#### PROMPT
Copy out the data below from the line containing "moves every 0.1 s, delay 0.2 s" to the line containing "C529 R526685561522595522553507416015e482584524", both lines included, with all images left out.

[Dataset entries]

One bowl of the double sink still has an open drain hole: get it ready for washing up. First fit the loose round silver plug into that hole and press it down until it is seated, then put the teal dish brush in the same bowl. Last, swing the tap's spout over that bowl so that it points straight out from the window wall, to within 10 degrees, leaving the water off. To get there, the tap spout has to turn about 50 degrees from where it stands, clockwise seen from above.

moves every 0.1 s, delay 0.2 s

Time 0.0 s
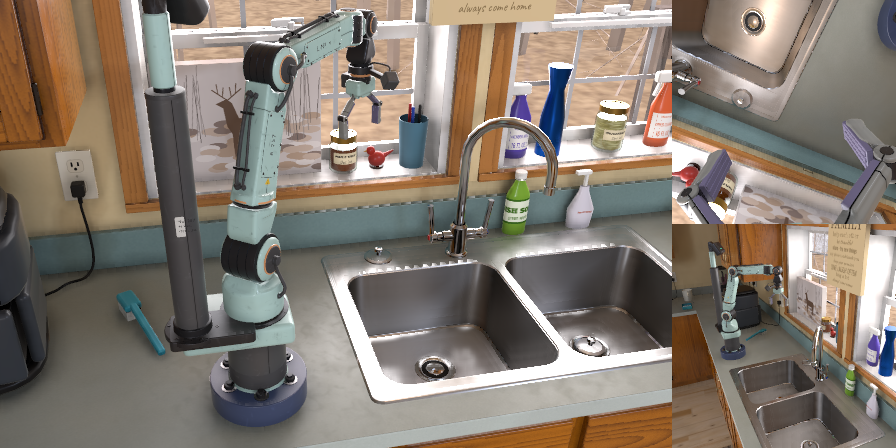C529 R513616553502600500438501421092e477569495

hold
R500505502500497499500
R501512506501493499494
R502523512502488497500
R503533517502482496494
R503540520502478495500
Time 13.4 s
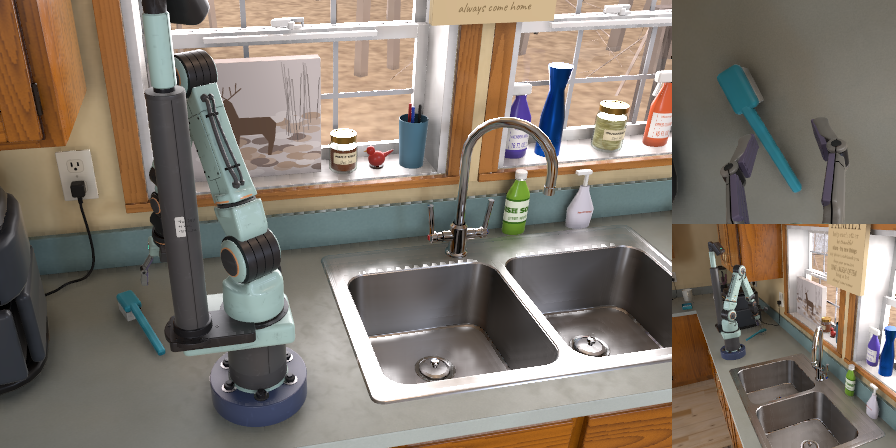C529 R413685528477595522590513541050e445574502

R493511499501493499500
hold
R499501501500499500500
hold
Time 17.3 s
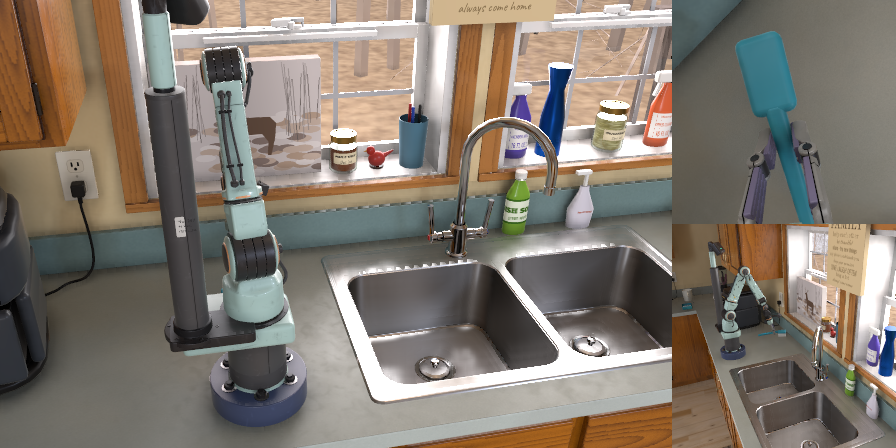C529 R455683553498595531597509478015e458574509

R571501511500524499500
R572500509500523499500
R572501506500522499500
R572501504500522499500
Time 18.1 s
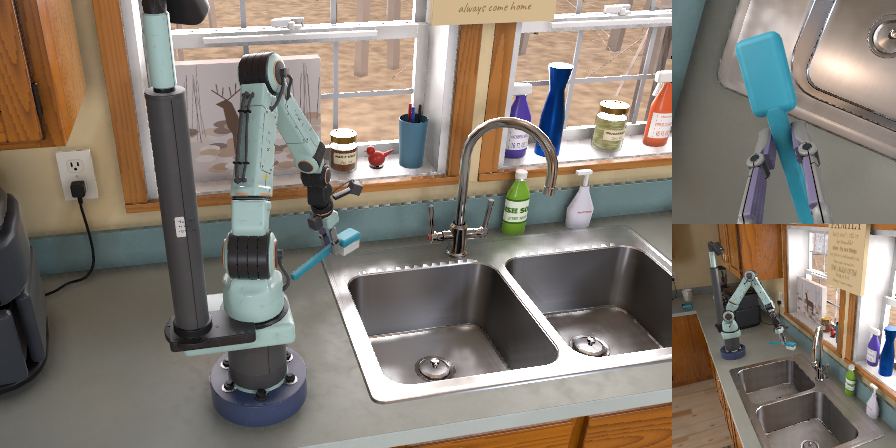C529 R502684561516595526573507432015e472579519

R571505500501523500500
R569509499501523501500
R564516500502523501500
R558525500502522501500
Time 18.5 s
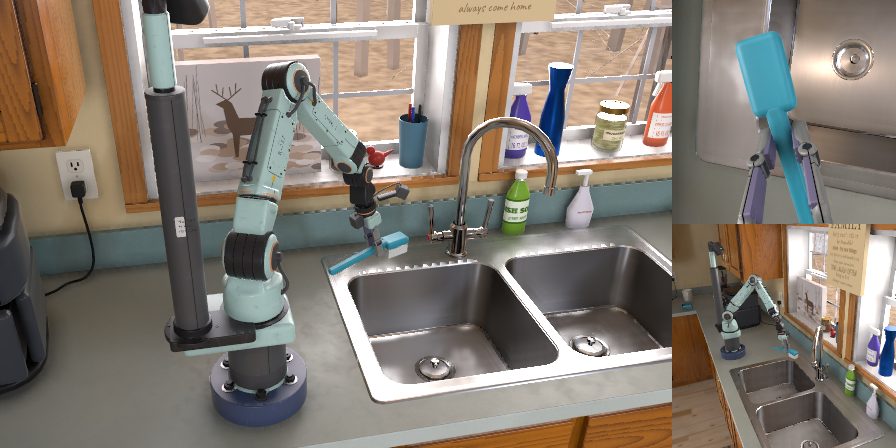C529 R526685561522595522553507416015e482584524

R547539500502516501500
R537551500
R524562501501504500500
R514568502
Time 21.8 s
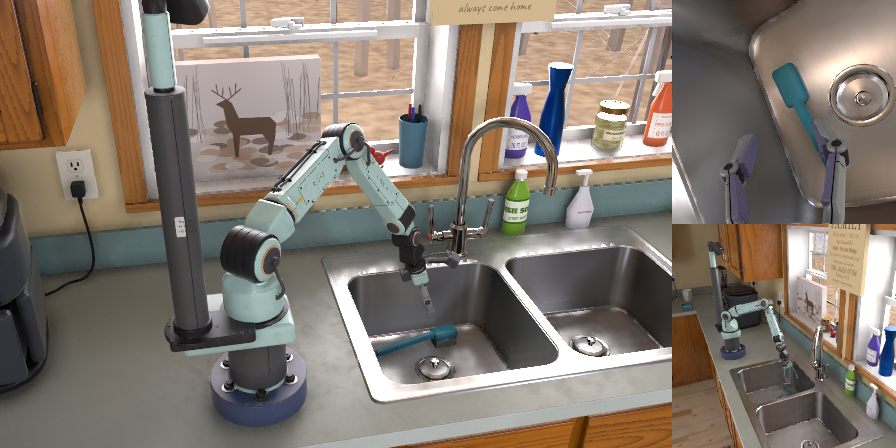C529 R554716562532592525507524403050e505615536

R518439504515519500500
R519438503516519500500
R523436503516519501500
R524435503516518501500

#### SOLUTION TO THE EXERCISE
moves every 0.1 s, delay 0.2 s

Time 0.0 s
C529 R513616553502600500438501421092e477569495

hold
R500505502500497499500
R501512506501493499494
R502523512502488497500
R503533517502482496494
R503540520502478495500
Time 13.4 s
C529 R413685528477595522590513541050e445574502

R493511499501493499500
hold
R499501501500499500500
hold
Time 17.3 s
C529 R455683553498595531597509478015e458574509

R571501511500524499500
R572500509500523499500
R572501506500522499500
R572501504500522499500
Time 18.1 s
C529 R502684561516595526573507432015e472579519

R571505500501523500500
R569509499501523501500
R564516500502523501500
R558525500502522501500
Time 18.5 s
C529 R526685561522595522553507416015e482584524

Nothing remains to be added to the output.